Em 2020, o escritor João Paulo Cuenca foi alvo de mais de 150 processos, em razão de um tweet que fazia uma paródia de uma frase histórica. Da mesma maneira, foram orquestradas proposituras simultâneas, em diversas cidades do país, com narrativas e argumentos parecidos.
Tais Gasparian, que defendeu Elvira Lobato, busca desde então alternativas para diminuir o impacto de quem procura instrumentalizar o Poder Judiciário contra a liberdade de expressão. "Não há remédio jurídico para enfrentar o assédio judicial. É necessário que o STF se pronuncie sobre essa questão de modo a mitigar os danos dos que são atacados", disse a advogada. Gasparian ressalta ainda que a ADI apresentada pela Abraji não pretende restringir o direito de ação, um dos pilares do Estado Democrático e um direito humano.
A estrutura dos Juizados Especiais Cíveis foi desenhada para facilitar o acesso à justiça e equilibrar desigualdades jurídicas e processuais em causas menos complexas. São muito utilizados para demandas de consumidores contra grandes empresas e corporações, o que justifica diversas facilidades aos autores, como a possibilidade de ingressar com os processos na cidade de sua residência, a não obrigatoriedade de advogado e a gratuidade.
O assédio judicial, ainda que se utilize desses instrumentos legítimos, “inverte de forma selvagem princípios éticos e jurídicos para deliberadamente sabotar a realização da Justiça e obstruir os ideais democráticos” , afirma Eugênio Bucci, jornalista e professor, em parecer anexado à ação movida pela Abraji.
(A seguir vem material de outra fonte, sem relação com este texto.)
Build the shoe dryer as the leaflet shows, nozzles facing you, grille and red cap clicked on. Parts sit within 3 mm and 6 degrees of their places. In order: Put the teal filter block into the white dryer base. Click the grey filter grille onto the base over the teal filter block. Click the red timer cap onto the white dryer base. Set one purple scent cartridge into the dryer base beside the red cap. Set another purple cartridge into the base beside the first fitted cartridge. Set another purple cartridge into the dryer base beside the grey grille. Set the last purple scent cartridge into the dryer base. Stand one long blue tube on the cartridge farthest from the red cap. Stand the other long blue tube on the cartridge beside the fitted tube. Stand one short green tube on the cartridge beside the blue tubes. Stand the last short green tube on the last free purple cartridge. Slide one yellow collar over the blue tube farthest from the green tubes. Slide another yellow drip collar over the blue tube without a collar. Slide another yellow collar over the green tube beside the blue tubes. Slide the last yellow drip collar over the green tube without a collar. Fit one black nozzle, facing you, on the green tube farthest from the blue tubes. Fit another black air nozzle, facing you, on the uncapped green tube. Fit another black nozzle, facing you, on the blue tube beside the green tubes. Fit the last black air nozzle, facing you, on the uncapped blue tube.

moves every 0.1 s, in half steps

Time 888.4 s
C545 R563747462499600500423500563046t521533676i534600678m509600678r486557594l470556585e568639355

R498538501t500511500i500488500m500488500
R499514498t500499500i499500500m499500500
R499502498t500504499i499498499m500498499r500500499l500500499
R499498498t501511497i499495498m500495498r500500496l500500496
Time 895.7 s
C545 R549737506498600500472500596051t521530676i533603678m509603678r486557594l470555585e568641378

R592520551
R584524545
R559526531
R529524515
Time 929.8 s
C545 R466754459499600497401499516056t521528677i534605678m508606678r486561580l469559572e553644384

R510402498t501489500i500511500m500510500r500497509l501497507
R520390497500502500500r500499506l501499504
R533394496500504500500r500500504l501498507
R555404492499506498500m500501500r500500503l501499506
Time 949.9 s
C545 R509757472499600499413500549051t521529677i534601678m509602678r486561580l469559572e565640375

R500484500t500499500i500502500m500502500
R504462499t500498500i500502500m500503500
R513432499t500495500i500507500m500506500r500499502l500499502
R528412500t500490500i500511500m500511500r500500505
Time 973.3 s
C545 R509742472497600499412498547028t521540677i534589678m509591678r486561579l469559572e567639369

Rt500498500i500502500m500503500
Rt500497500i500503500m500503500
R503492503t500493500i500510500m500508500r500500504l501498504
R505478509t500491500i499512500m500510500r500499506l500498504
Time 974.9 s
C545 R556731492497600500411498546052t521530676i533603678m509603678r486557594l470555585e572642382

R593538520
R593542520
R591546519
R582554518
Bucci acrescenta que a finalidade dessas ações não é buscar a justiça, e sim “sequestrar as energias do sistema de Justiça para perseguir pessoas que se dedicam a apurar a verdade factual, tão indispensável à política civilizada”.
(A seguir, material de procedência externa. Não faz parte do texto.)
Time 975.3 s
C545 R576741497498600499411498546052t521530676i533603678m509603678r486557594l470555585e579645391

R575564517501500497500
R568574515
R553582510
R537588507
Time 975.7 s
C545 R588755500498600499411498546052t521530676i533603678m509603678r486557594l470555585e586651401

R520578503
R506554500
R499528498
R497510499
A ação também conta com um parecer do jurista Cássio Scarpinella Bueno, que afirma ser responsabilidade do STF garantir formas de gerenciar essas situações em que houver abuso no direito de acesso à justiça, e que violam não só a liberdade de expressão do réu, como o exercício da sua ampla defesa.
Além do pedido final para que sejam interpretados os artigos pertinentes do Código de Processo Civil e da Lei dos Juizados Especiais, conforme os direitos constitucionais da liberdade de expressão e de ampla defesa, a Abraji também solicita na ação uma medida liminar cujo objetivo é fazer com que os processos sejam julgados de tal forma, ou ainda, subsidiariamente, que sejam suspensos até o julgamento final da ADI, para evitar qualquer prejuízo na proteção dos direitos e liberdades fundamentais.
Os processos movidos nos Juizados Especiais Cíveis também são mapeados pelo projeto Ctrl+X, que em sua nova fase passou a incluir novos filtros com as principais características de assédio judicial. Até o momento são 148 processos em tramitação nos JECs, do total de 5.526 processos cadastrados no banco de dados do projeto. A classificação como assédio judicial não é feita pelo Ctrl+X, mas pode ser aprofundada pelo estudo dos casos registrados.
Determinação do Supremo
No dia 14.jan.2022, a ministra do STF Rosa Weber determinou que a Câmara dos Deputados, o Senado Federal e a Presidência da República se manifestem sobre a ADI proposta pela Abraji no prazo de 10 dias. Além disso, Weber abriu vista para a Advocacia-Geral da União (AGU) e para a Procuradoria-Geral da República, que também deverão se manifestar sobre a ação.
No despacho, a ministra afirma reconhecer que o tema da ação possui “relevância e especial significado para a ordem social e a segurança jurídica”, e encaminha para as manifestações das autoridades mencionadas. Na sequência, a matéria será submetida ao Plenário do Supremo, e não há necessidade de analisar o pedido liminar.
Atualizado no dia 18.jan.2022 às 16h10.